Transforming growth factor-beta 1 (TGFβ1) plays an important role in mediating the primary resistance to PD-1/PD-L1 [PD-(L)1] blockade. SRK-181 is a fully human, selective anti-latent TGFβ1 IgG4 monoclonal antibody under investigation as a monotherapy or in combination with anti-PD(L)1 therapy in patients with solid tumors. Compared to broad TGFβ inhibitors, SRK-181 was observed to have improved safety profile (no cardiotoxicities) in four-week GLP nonclinical toxicology studies.
Methods
The DRAGON trial (NCT04291079) is an ongoing open-label, phase 1 study.
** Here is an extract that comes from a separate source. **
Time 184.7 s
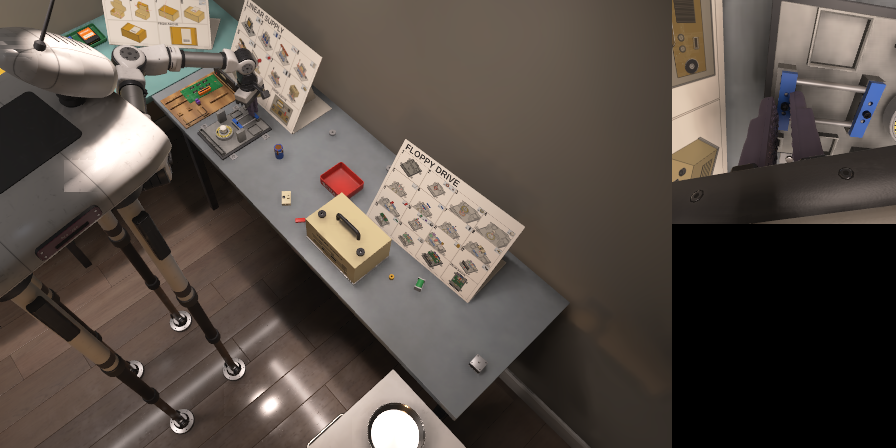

Part A followed a 3+3 dose escalation design to evaluate SRK-181 in patients with advanced solid tumors at 80-3000mg every three weeks (q3w) and 2000mg q2w in Part A1, and SRK-181+anti-PD-(L)1 in patients who did not respond to prior anti-PD-(L)1 therapy at 240-2400mg q3w in Part A2. In Part B (expansion phase), SRK-181 (1500mg q3w or 1000mg q2w)+anti-PD-(L)1 are administered in anti-PD-(L)1-resistant patients with non-small cell lung cancer (NSCLC), urothelial carcinoma, melanoma, clear cell renal cell carcinoma (ccRCC) or other advanced solid tumors. The level of circulatory TGFβ1 was assessed as a target engagement biomarker.
Results
As of 2 June 2022, Part A1 and Part A2 enrolled 19 and 15 patients, respectively, with median prior lines of therapies of 4 (range 1-10). No dose limiting toxicity (DLT) were observed in Part A. In Part A1, the most common treatment-related AEs (TRAEs, >10%) of any grade were fatigue (16%, n=3), decreased appetite and nausea (each: 11%, n=2). Eight patients had stable disease (SD) as best response (3/colorectal, 3/ovarian, 1/pancreatic, and 1/testicular). The three patients with ovarian cancer were stable for 25 to 42 weeks. In Part A2, the TRAEs (>10%) of any grade were pruritus, rash and rash maculo-papular (each: 20%, n=3), diarrhea (13%, n=2). One confirmed RECIST1.1 partial response (PR) was observed at 800mg in a patient with anti-PD-1 resistant RCC who stayed on study for 30 weeks. Nine patients had best response of SD and five of them were stable for more than 16 weeks (2/head and neck, 1/melanoma, 1/skin squamous cell carcinoma, 1/RCC). SRK-181 treatment resulted in increased levels of circulatory TGFβ1, which suggested target engagement. Part B enrollment is ongoing.
Conclusions
As of 2 June 2022, SRK-181 has been tolerated as monotherapy and in combination with anti-PD-(L)1. No DLT was observed up to 3000mg q3w/2000mg q2w as monotherapy and up to 2400mg q3w as combination treatment. Early evidence of efficacy was observed with prolonged stable disease and a confirmed PR.